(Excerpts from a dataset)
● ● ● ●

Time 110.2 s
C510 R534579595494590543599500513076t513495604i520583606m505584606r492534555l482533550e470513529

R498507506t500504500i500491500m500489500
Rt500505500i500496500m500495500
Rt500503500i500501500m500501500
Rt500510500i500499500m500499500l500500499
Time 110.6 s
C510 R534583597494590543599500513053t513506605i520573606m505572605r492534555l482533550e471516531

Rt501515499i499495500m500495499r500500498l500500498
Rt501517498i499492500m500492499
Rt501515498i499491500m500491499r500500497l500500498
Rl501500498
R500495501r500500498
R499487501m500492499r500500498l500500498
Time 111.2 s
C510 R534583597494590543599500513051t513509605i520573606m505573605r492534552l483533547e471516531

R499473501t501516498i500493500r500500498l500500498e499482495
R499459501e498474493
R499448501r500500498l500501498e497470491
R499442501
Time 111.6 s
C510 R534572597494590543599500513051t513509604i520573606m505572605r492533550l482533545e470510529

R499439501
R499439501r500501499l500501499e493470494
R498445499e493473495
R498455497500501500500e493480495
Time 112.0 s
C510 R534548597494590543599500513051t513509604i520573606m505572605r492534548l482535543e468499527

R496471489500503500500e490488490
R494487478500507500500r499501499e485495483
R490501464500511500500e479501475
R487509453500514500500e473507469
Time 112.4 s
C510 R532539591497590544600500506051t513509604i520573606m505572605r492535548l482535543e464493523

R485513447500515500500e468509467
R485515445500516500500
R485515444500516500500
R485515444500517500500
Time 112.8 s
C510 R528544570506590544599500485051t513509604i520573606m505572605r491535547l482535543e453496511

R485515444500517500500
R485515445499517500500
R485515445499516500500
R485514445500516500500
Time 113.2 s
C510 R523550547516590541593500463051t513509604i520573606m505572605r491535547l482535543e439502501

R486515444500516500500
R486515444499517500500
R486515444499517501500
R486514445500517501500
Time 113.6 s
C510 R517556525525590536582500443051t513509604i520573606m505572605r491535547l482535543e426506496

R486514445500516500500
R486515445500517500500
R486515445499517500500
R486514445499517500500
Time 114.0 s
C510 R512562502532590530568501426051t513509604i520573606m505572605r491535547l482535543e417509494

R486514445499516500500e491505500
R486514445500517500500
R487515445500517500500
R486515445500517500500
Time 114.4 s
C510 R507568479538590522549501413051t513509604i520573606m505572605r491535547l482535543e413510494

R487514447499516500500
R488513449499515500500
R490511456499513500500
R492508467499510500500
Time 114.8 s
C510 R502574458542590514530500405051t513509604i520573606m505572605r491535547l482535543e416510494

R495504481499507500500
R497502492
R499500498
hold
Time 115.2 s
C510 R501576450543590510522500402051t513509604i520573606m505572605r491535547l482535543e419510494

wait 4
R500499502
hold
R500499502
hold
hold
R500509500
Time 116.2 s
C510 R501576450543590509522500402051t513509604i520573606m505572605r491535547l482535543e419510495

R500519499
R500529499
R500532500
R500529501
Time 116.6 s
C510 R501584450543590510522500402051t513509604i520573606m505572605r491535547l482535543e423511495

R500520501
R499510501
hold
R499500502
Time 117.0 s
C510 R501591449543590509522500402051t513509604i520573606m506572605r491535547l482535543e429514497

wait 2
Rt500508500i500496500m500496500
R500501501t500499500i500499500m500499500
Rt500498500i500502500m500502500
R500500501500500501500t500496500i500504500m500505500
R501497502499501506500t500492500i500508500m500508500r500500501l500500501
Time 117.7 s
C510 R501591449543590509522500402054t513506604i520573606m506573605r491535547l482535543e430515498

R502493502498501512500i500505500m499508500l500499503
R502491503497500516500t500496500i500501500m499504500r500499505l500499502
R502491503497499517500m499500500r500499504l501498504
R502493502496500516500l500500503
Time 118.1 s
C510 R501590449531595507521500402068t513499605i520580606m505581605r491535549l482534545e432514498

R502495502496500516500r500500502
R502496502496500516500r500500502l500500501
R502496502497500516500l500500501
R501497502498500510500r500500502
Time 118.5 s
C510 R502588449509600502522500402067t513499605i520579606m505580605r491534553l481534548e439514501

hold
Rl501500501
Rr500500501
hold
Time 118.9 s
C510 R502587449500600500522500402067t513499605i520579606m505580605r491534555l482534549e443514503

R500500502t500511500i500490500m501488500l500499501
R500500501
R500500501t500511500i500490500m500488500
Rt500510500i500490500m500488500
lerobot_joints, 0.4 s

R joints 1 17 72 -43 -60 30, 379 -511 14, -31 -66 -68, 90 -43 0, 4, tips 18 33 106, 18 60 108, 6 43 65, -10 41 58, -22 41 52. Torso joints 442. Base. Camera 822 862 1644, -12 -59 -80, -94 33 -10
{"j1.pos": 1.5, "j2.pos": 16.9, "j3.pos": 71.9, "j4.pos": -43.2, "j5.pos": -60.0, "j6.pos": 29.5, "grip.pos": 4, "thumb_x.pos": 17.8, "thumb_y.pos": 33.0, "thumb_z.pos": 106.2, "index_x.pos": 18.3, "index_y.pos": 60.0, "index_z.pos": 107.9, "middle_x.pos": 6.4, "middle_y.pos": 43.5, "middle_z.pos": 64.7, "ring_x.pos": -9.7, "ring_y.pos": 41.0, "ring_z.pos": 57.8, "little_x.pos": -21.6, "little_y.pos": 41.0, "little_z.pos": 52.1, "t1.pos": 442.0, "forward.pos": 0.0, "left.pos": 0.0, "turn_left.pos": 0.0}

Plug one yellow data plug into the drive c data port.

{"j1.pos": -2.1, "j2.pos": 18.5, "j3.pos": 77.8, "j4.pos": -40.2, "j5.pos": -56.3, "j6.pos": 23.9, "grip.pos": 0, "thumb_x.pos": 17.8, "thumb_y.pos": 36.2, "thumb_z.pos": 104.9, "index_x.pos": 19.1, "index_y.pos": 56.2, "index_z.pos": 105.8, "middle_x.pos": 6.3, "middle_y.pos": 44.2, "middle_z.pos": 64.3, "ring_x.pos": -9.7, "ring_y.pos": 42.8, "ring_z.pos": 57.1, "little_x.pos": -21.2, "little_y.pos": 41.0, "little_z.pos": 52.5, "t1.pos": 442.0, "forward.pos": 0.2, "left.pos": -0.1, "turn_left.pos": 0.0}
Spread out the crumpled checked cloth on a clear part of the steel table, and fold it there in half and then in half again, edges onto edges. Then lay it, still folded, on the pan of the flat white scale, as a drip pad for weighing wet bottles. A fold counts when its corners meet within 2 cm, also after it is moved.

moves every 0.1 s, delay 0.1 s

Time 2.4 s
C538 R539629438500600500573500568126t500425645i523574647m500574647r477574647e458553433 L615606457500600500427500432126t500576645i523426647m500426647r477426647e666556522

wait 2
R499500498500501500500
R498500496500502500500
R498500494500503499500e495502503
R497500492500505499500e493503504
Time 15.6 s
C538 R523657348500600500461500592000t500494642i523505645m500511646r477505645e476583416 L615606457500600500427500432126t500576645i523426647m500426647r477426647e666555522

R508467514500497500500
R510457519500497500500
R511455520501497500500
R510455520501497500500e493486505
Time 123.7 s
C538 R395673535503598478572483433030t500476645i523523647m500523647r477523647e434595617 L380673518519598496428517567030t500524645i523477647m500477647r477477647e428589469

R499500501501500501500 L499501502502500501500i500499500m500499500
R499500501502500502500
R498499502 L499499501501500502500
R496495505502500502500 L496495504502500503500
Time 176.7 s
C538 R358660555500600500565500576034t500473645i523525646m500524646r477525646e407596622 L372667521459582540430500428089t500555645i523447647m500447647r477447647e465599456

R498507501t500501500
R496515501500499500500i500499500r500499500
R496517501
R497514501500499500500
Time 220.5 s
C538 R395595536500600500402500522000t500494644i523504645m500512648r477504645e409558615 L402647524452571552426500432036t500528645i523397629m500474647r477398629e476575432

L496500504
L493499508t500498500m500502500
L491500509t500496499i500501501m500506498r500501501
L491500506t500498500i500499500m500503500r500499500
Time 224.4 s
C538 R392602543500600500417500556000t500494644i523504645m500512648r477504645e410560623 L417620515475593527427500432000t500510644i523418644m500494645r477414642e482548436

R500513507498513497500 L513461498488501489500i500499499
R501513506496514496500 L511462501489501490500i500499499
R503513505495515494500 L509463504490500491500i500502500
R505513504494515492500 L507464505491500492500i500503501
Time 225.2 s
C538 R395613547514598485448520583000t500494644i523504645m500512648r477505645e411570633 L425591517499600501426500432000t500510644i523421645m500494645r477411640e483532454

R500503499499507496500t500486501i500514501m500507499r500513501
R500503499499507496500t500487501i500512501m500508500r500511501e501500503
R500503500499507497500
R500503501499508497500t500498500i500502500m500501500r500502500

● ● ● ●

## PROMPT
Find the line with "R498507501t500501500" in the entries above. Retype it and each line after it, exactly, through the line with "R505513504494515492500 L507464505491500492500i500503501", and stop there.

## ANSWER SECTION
R498507501t500501500
R496515501500499500500i500499500r500499500
R496517501
R497514501500499500500
Time 220.5 s
C538 R395595536500600500402500522000t500494644i523504645m500512648r477504645e409558615 L402647524452571552426500432036t500528645i523397629m500474647r477398629e476575432

L496500504
L493499508t500498500m500502500
L491500509t500496499i500501501m500506498r500501501
L491500506t500498500i500499500m500503500r500499500
Time 224.4 s
C538 R392602543500600500417500556000t500494644i523504645m500512648r477504645e410560623 L417620515475593527427500432000t500510644i523418644m500494645r477414642e482548436

R500513507498513497500 L513461498488501489500i500499499
R501513506496514496500 L511462501489501490500i500499499
R503513505495515494500 L509463504490500491500i500502500
R505513504494515492500 L507464505491500492500i500503501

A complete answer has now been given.